Wednesday, October 20, 2004

My Work

I work part-time at a place in Belmont writing reports on other people who fake illness or injury because they don't want to work.

The fundamental strangeness of my job hasn't come home to me yet. There are five other report writers there - some part-time, some full-time - and maybe one of the ways in which we protect ourselves from guilt is by not thinking too much about the job that we do. Quite simply, to do the job properly we must be prepared to intrude quite significantly on other people's lives.
We work with video and investigators reports. The investigators are instructed by insurance companies, lawyers, or businesses, to take out surveillance on certain people. They then go round to those people's houses, or somewhere else where they can be sure to get good footage of 'The Claimant', and capture minute details about the persons movement, demeanour, etc, on tape. It's usually very hard to tell for sure whether they are faking injury, or whether they really do need workers compensation. So we are required to be inherently suspicious.
The reports we write are monotonous - deliberately so. Phrases like,

'The Claimant moved his head to either side'
'The Claimant repeatedly tapped her chest with her left hand'
'There was no activity.'

Are common.
The office atmosphere is almost clinical. Most of the people are friendly and open, and the boss is generous, but it's as if we have to maintain the detached nature of our work in our personal relationships. Somehow I can't see this sort of work leading to any romance. Imagine the come-on lines:

'I love the way you move the little finger of your left hand repeatedly through your hair while tilting your head several times up and down.'

I mean, it just doesn't do it for me!

I made a bad joke at work yesterday. We were talking about bipolar disorder - presumably someone was claiming that as the illness. There was some banter about the nature of bipolar disorder - what was it? It sounded to me like schizophrenia. B., from the desk behind me, said, 'No, it's more like manic depression.'

'I want it!' I said. 'I want bipolar disorder!'
J., the editor, from the desk next to mine, said quietly, 'No you don't.'
Not hearing this, I went on: 'I want it. I want it all! I want the crazy highs! The devastating lows! The awful in-betweens!'
J. says, 'Shut up, Tim.'
Which was enough to stop me from going on.
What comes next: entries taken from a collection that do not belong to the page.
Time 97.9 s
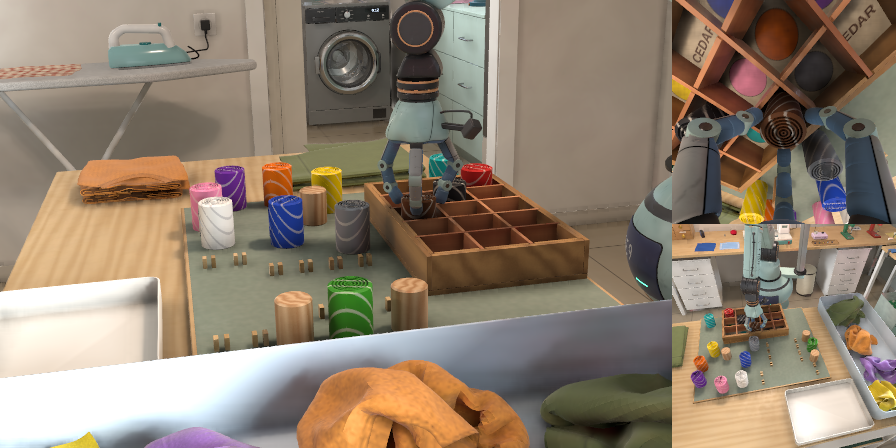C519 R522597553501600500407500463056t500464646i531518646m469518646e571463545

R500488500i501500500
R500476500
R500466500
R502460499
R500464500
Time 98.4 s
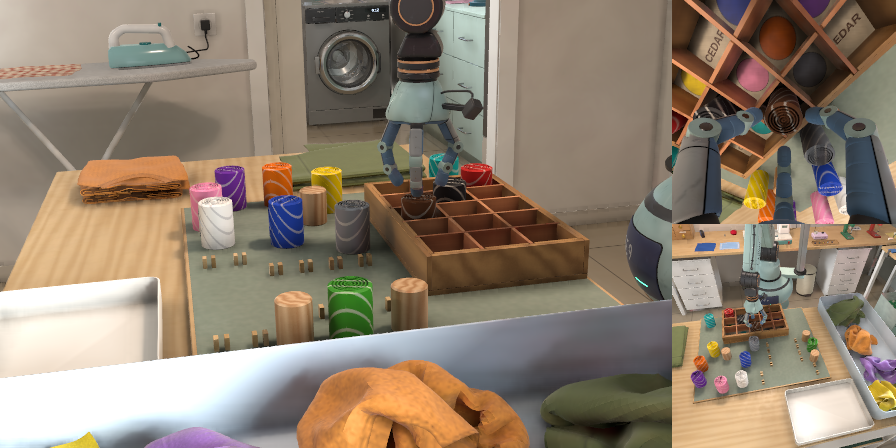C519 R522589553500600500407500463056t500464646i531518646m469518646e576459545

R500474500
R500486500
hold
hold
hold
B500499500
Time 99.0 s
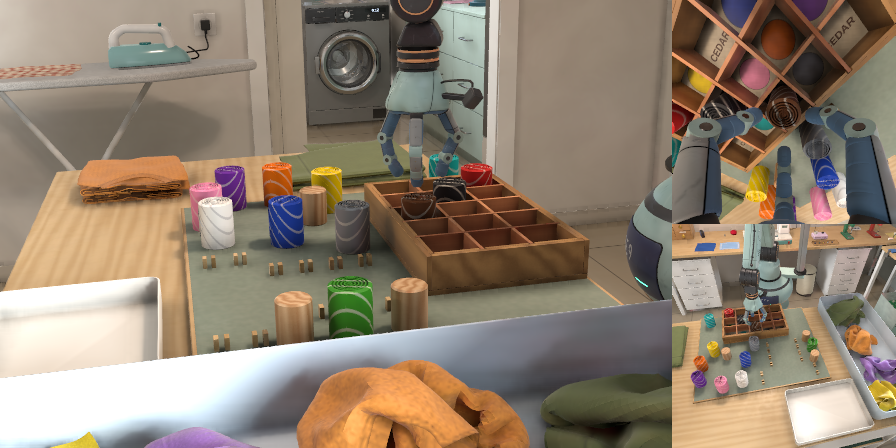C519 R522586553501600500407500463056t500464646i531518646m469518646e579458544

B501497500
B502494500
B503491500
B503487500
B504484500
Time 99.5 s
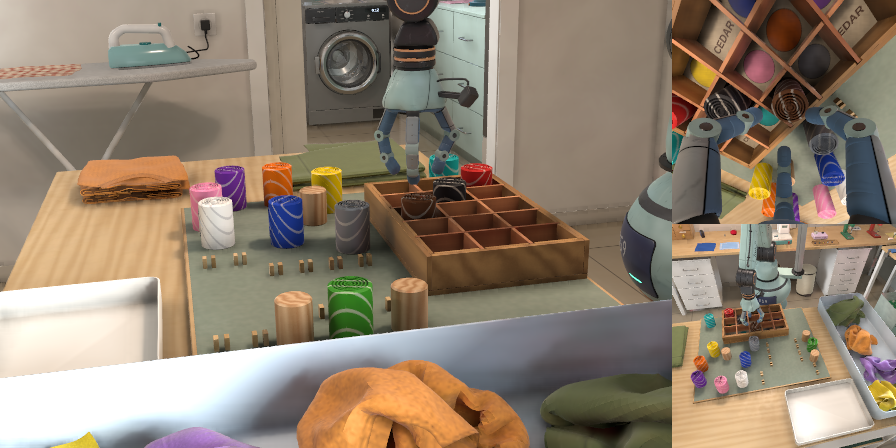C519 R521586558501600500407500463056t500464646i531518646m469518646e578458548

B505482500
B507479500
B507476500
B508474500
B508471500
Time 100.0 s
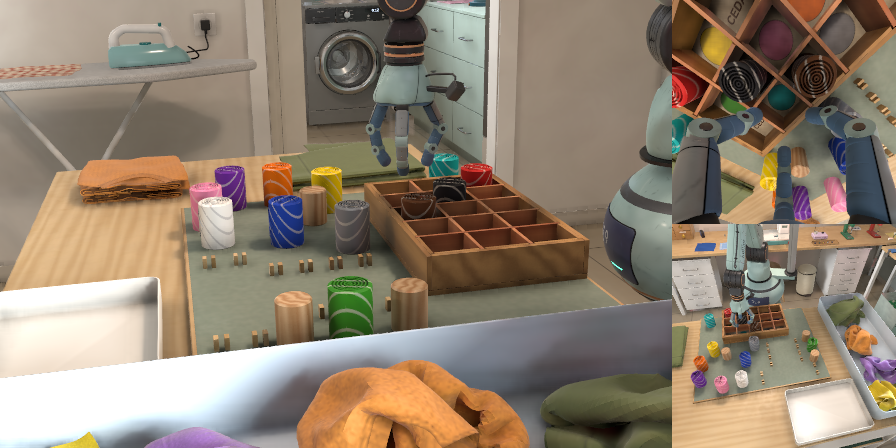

Well, it was a bad joke. But I was also part serious. I'm very curious about mental disorder, to the extent that I wonder what it is like to experience these things. No, I don't really want to wish pain on myself, or anyone else. But to actively wish for that sort of illness - is it any worse than to passively sit and take out reports on people who fake 1illness for reasons of their own?

Maybe one of these days I'll have an ethical crisis with this job, similar to the ethical crisis I had when I decided I just had to get work. For the moment, I'm just happy to sit back, do work, and let the money come in.


Chas said...

Examples of manic-depression (bipolar 1 disorder, bipolar 2 is not as severe. Could be the other way around.):

- during a manic phase, one guy decided that he had the power of God and could drink Drain-O. He proceeded to prove to his mother that he could. Result: Hospital visit. (Interesting fact, he survived the drinking of the drain-O
- same guy, during a depressed phase stabbed his mother. Result: Hospital visit for mother and presumably another institution for guy.
- different guy, in manic, decides that he will quit his job and sell all worldly possessions, including the house he and his wife lived in, to finance his new venture: A device that allows gold fish to live forever. Result: Gold fish did not achieve immortality, man and wife get divorce, bankrupcy.

These are extreme examples of manic-depression, but even the less acute versions can be disruptive. I generally go up and down (as do we all), but I have had doses of extremes either way, and they aint fun. Well, the manic can be fun sometimes, especially when you are convinced you ACTUALLY have figured out how to save/take over the world. But when you come down again, that kind of behaviour can be quite embarrassing. Which is depressing. Which lasts for a while before you figure out how to get out of the rut you are in, get excited and so on. Trust me, it is much more fun when you are in control of yourself.

There is an easy way to get a mental disorder, though. Drug abuse. Works everytime.

Gempires said...

Maybe your editor is bipolar.

TimT said...

Chas - point taken. I really don't wish it on anyone, and certainly not myself.

Gem - I've always had a bit of a split personality myself - ie, the normal me that says dumb things, then the sensible me that realises what I've just said and regrets it.
I did wonder the same thing myself, though, about whether J. is bipolar.